Non-relativistic conformal symmetries and Newton-Cartan structures

TL;DR

This paper classifies the conformal symmetries of non-relativistic Newton-Cartan spacetime, revealing a family of infinite-dimensional Lie algebras parameterized by a rational dynamical exponent, with applications to various physical systems.

Contribution

It provides a unifying classification of non-relativistic conformal symmetries using Newton-Cartan structures and introduces a family of infinite-dimensional Lie algebras labeled by a rational dynamical exponent.

Findings

Lie algebras form a family labeled by a rational dynamical exponent z

Schr"odinger-Virasoro algebra corresponds to z=2

Symmetries apply to classical particles, hydrodynamics, and Galilean electromagnetism

Abstract

This article provides us with a unifying classification of the conformal infinitesimal symmetries of non-relativistic Newton-Cartan spacetime. The Lie algebras of non-relativistic conformal transformations are introduced via the Galilei structure.

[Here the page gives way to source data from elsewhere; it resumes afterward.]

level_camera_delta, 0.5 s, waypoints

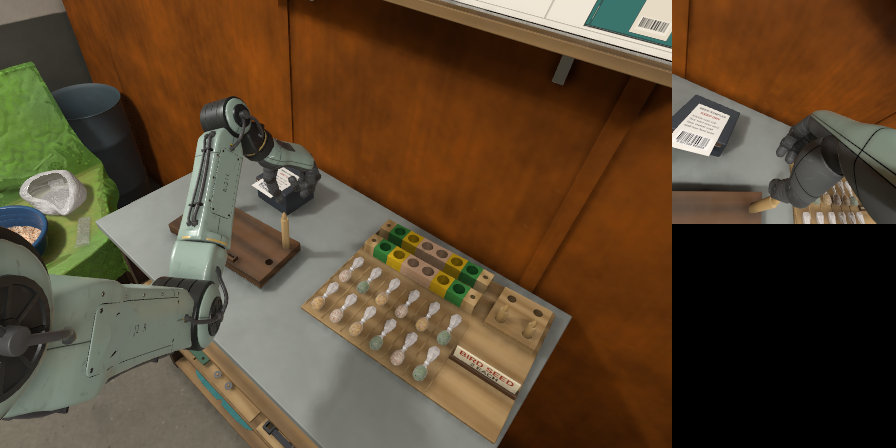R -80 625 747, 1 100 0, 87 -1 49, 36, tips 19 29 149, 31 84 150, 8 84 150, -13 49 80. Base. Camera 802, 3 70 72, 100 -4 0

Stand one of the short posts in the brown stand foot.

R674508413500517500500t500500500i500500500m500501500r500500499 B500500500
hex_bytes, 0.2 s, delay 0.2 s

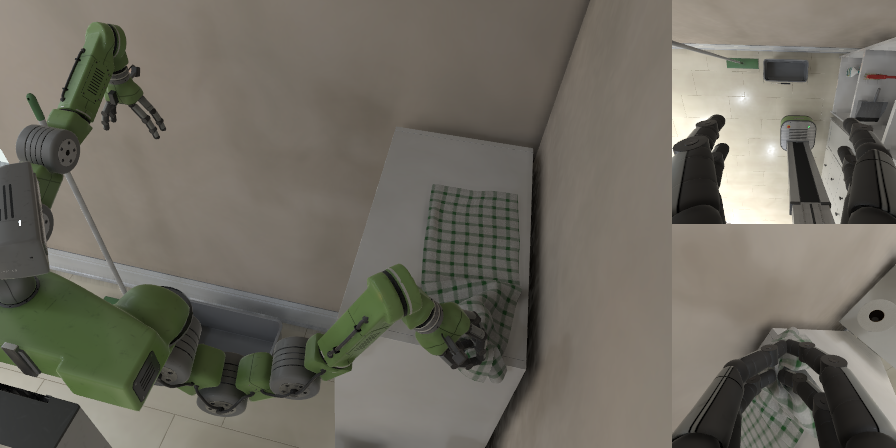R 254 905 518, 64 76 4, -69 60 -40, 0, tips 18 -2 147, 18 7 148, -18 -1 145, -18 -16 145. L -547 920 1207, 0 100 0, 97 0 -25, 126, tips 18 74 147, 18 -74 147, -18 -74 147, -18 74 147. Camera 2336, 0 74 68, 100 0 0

They form a family of infinite-dimensional Lie algebras labeled by a rational "dynamical exponent", $z$. The Schr\"odinger-Virasoro algebra of Henkel et al. corresponds to $z=2$. Viewed as projective Newton-Cartan symmetries, they yield, for timelike geodesics, the usual Schr\"odinger Lie algebra, for which z=2. For lightlike geodesics, they yield, in turn, the Conformal Galilean Algebra (CGA) and Lukierski, Stichel and Zakrzewski [alias "$\alt$" of Henkel], with $z=1$. Physical systems realizing these symmetries include, e.g., classical systems of massive, and massless non-relativistic particles, and also hydrodynamics, as well as Galilean electromagnetism.